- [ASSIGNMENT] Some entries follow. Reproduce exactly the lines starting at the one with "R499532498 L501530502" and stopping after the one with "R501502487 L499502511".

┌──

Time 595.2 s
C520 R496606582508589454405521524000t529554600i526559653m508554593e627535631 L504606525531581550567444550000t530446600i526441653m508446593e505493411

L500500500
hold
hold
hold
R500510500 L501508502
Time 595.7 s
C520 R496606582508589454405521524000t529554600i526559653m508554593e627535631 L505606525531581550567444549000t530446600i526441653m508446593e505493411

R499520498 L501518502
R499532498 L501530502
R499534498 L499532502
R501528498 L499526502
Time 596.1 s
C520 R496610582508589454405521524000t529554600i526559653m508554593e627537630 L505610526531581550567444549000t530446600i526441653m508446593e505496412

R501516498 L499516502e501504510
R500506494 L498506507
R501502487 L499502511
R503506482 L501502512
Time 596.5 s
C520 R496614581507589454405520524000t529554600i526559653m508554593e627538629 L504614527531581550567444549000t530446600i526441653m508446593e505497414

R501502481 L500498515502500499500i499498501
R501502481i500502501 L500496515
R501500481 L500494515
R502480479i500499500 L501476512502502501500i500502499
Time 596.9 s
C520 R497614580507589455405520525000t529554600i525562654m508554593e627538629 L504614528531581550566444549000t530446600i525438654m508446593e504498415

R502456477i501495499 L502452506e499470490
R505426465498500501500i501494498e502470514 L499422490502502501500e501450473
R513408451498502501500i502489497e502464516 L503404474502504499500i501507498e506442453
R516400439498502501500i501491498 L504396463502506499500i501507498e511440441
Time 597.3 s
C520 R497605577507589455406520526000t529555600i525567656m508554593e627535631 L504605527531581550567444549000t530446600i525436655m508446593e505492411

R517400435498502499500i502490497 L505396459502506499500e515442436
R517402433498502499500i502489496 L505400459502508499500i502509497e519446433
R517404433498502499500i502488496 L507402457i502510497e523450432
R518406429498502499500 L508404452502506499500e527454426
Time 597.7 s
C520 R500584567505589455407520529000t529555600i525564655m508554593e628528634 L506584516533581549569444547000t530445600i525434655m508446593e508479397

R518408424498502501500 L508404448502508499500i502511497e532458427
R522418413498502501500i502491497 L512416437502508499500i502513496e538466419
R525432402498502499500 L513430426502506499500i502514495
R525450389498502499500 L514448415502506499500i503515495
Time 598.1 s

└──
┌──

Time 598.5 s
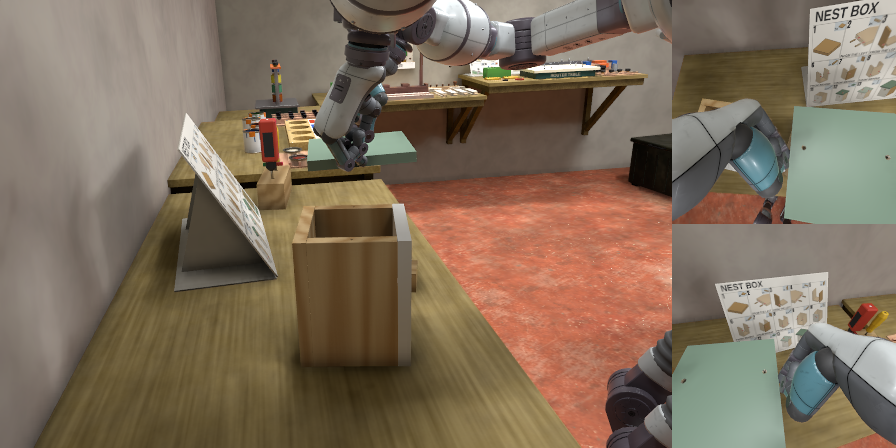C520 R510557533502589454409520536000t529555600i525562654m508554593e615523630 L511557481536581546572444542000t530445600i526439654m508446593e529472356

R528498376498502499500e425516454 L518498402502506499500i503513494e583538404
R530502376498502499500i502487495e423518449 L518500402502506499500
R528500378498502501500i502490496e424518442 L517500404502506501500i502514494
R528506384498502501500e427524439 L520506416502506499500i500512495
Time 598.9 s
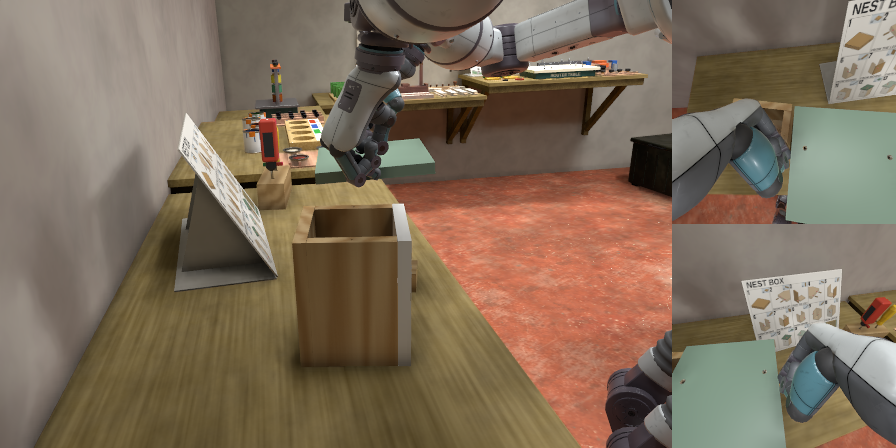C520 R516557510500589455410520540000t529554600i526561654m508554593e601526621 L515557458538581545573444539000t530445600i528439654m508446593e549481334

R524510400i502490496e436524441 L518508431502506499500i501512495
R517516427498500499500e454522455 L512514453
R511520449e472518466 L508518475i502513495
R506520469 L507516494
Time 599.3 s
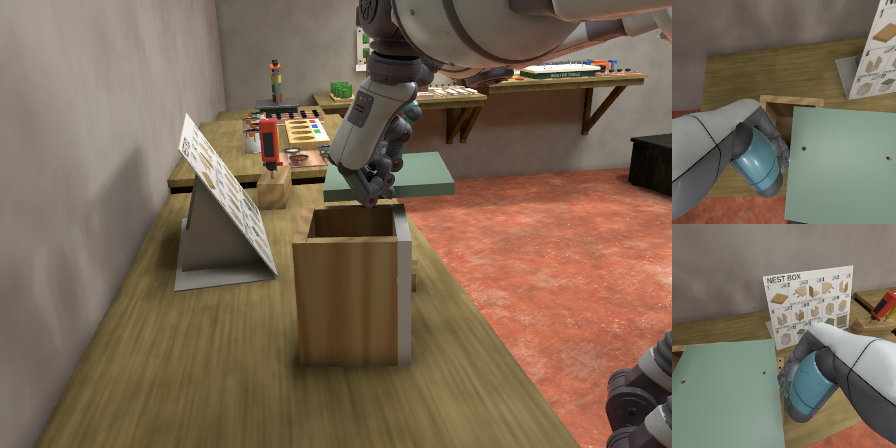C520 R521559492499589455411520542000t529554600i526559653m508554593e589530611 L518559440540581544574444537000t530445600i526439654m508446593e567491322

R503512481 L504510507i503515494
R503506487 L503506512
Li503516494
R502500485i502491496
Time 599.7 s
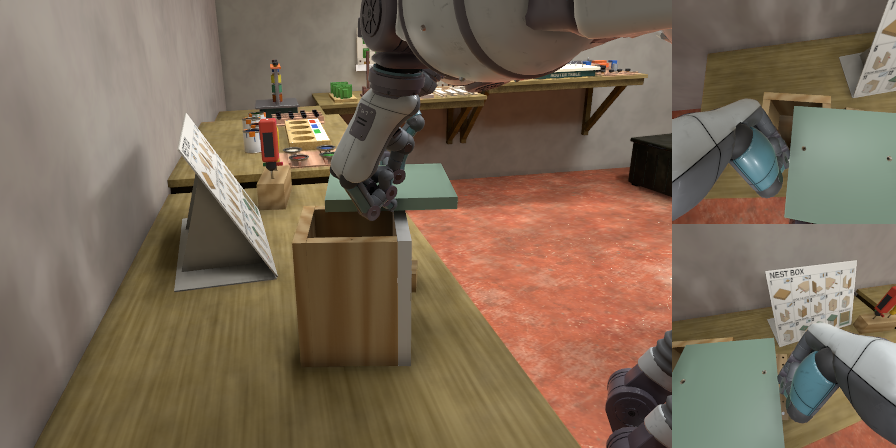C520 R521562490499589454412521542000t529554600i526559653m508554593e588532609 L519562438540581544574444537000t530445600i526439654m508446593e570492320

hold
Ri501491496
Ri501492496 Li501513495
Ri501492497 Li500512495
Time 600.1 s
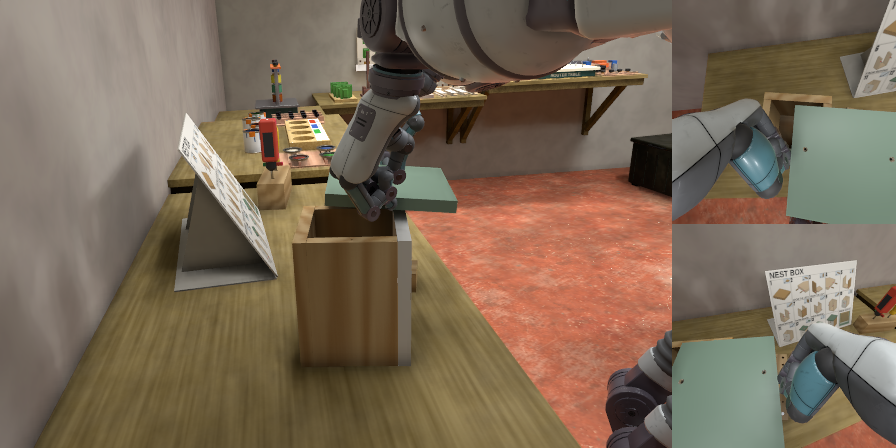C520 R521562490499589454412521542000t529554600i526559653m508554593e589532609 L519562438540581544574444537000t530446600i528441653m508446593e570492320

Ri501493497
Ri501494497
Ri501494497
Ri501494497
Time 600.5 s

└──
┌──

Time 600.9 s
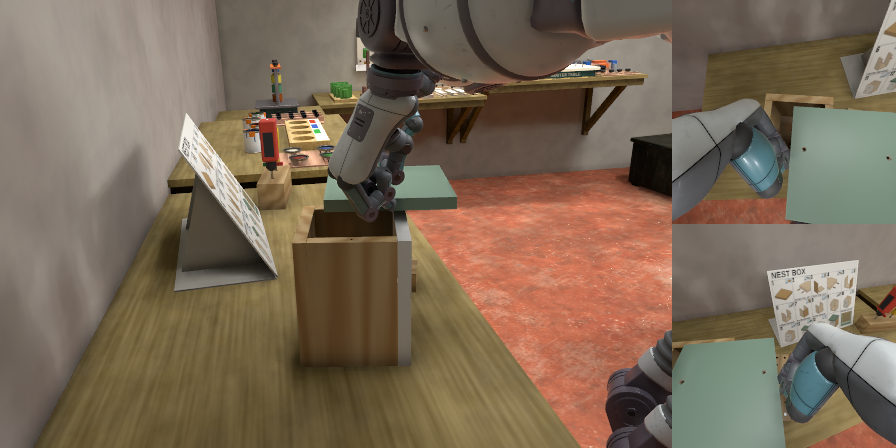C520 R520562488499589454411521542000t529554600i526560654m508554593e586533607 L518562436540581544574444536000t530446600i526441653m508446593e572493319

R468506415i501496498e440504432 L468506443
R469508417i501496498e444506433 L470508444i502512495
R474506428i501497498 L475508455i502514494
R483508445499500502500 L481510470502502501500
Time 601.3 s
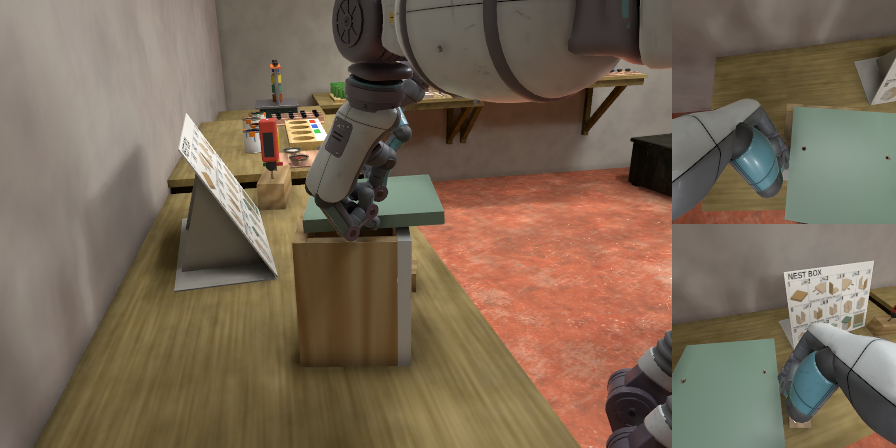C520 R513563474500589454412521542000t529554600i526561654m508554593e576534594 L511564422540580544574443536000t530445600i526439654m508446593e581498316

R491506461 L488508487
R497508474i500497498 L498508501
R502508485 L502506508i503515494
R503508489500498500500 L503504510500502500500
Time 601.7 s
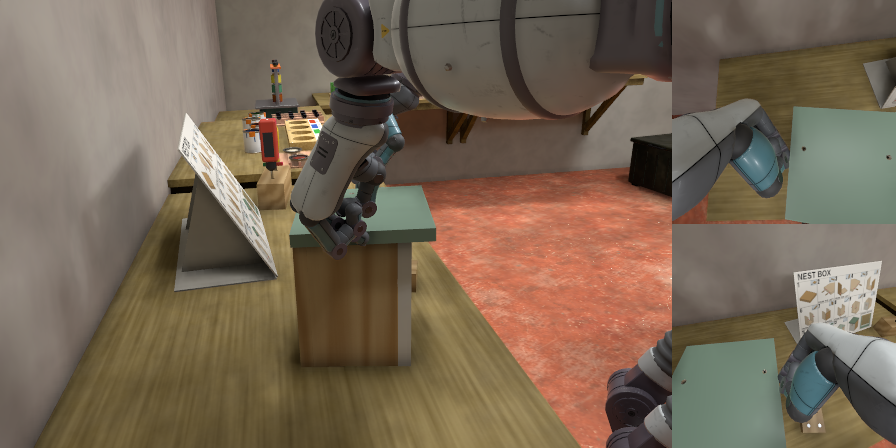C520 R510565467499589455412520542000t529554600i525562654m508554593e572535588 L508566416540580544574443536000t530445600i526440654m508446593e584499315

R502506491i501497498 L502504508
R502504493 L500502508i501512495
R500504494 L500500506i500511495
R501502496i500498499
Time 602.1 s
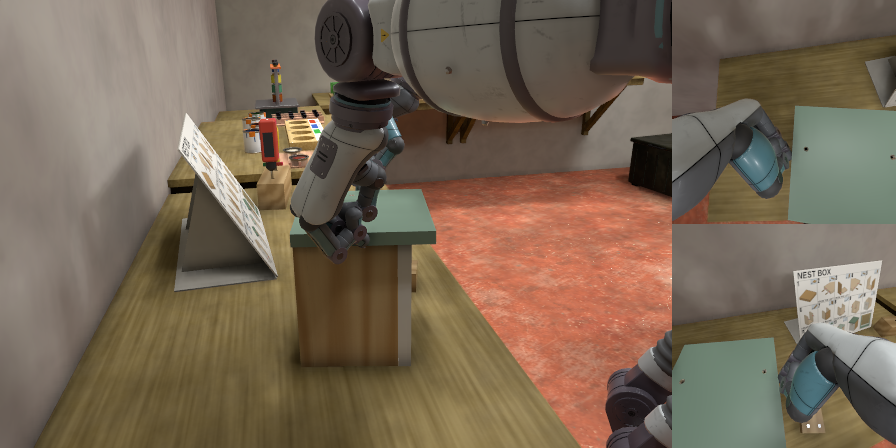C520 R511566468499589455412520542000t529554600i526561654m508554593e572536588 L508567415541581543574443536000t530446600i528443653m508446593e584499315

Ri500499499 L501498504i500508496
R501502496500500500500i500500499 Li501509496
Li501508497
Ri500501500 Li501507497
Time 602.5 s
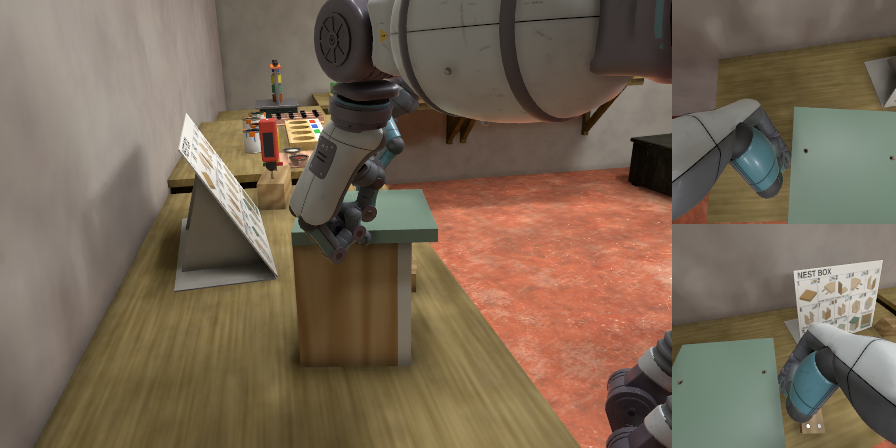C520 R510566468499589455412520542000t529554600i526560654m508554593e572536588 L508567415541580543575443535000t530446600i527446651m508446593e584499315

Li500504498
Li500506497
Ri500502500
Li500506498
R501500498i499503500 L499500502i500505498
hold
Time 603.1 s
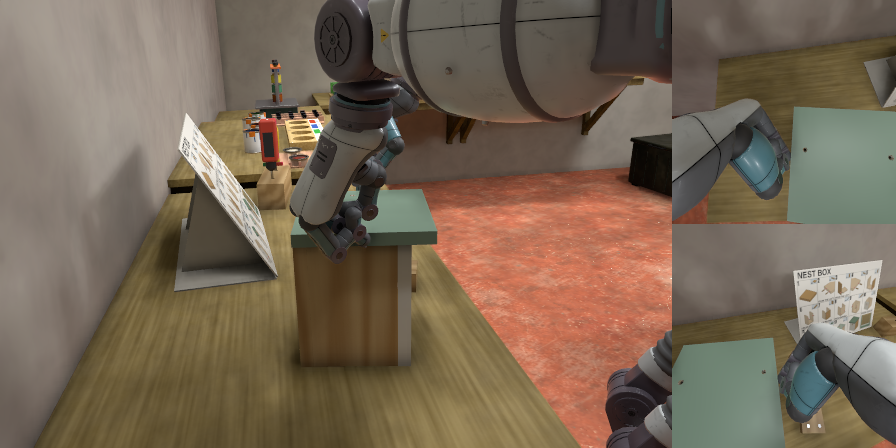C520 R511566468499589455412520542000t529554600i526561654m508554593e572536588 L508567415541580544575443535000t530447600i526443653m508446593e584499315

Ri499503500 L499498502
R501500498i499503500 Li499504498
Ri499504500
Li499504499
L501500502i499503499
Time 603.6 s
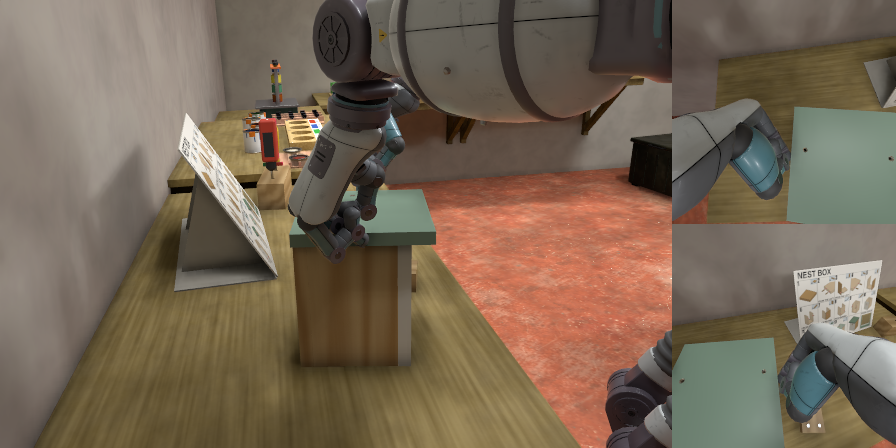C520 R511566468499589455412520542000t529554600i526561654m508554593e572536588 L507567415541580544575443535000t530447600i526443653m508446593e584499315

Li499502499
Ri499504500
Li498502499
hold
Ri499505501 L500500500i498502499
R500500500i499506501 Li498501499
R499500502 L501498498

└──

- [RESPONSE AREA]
R499532498 L501530502
R499534498 L499532502
R501528498 L499526502
Time 596.1 s
C520 R496610582508589454405521524000t529554600i526559653m508554593e627537630 L505610526531581550567444549000t530446600i526441653m508446593e505496412

R501516498 L499516502e501504510
R500506494 L498506507
R501502487 L499502511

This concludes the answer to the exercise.